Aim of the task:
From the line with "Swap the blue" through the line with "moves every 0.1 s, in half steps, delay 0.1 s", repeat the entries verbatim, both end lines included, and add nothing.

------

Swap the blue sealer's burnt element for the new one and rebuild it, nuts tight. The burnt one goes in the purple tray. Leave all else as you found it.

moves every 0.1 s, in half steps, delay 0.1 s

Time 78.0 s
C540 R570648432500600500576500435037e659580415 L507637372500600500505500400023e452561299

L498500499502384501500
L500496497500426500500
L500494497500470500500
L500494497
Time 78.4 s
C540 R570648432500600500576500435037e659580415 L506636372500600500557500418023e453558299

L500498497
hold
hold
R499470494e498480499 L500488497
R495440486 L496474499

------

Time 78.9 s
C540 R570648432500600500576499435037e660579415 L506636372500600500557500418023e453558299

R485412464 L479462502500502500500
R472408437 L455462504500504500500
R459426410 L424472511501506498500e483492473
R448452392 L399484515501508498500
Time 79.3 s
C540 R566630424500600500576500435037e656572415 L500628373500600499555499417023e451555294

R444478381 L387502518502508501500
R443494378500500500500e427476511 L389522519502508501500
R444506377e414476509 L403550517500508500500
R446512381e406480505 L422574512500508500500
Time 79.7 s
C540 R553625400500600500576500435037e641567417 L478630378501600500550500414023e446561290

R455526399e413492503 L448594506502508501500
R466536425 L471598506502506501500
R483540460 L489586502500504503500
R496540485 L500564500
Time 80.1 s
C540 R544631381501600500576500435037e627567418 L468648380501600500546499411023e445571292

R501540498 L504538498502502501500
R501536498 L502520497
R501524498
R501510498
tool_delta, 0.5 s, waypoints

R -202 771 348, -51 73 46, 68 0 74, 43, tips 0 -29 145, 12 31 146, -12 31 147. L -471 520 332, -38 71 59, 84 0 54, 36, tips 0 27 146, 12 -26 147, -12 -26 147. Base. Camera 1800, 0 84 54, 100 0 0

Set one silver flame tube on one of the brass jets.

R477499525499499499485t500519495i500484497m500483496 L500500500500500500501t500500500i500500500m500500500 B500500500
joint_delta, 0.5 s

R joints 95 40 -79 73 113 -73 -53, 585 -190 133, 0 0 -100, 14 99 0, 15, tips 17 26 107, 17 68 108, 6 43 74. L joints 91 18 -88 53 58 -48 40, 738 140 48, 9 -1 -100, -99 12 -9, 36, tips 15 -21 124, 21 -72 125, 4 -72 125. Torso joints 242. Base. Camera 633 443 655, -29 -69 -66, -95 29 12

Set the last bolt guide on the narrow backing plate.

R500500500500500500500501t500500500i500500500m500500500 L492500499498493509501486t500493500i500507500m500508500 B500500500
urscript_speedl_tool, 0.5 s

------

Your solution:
Swap the blue sealer's burnt element for the new one and rebuild it, nuts tight. The burnt one goes in the purple tray. Leave all else as you found it.

moves every 0.1 s, in half steps, delay 0.1 s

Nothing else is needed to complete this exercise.